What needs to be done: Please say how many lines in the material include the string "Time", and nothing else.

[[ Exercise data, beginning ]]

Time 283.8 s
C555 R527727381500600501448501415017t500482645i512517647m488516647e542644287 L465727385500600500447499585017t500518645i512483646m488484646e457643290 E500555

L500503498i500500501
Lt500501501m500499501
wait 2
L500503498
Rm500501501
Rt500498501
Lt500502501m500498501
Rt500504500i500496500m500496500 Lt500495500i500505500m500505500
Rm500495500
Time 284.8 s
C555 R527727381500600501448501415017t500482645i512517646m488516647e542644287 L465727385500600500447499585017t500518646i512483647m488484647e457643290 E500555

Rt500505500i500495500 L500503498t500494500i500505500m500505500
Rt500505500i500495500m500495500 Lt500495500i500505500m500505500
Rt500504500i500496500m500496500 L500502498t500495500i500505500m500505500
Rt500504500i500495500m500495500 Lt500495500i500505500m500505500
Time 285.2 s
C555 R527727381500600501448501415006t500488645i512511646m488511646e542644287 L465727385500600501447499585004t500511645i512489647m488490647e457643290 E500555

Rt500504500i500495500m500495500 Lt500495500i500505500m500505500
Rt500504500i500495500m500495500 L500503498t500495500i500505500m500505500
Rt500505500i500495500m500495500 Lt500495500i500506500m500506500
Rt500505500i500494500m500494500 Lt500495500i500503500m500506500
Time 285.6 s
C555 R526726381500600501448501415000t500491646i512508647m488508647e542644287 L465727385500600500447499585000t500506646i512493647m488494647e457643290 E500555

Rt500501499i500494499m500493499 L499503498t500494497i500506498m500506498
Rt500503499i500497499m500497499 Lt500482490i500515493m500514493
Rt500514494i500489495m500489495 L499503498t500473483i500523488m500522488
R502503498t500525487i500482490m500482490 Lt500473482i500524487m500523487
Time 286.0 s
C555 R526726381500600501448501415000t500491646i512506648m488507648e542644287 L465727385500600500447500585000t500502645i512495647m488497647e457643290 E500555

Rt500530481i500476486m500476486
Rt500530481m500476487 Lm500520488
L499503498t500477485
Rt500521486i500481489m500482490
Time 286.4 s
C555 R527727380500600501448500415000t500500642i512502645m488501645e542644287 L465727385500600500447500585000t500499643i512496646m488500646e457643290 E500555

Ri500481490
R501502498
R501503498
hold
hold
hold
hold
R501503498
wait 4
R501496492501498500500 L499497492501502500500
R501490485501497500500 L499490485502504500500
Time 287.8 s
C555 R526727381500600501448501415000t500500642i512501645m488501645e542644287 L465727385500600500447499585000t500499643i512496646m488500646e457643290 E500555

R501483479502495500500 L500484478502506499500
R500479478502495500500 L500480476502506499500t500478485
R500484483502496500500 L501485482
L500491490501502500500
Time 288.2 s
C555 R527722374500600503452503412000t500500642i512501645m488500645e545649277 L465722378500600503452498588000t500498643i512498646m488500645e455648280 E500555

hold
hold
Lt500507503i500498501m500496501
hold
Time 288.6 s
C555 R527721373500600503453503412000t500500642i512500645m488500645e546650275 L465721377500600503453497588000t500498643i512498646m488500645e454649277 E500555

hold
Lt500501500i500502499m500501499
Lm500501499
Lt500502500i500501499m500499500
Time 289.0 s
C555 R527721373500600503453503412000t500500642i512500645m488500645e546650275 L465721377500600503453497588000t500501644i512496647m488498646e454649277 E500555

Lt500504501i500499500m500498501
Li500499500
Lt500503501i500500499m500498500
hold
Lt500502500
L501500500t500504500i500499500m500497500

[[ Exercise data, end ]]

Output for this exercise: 10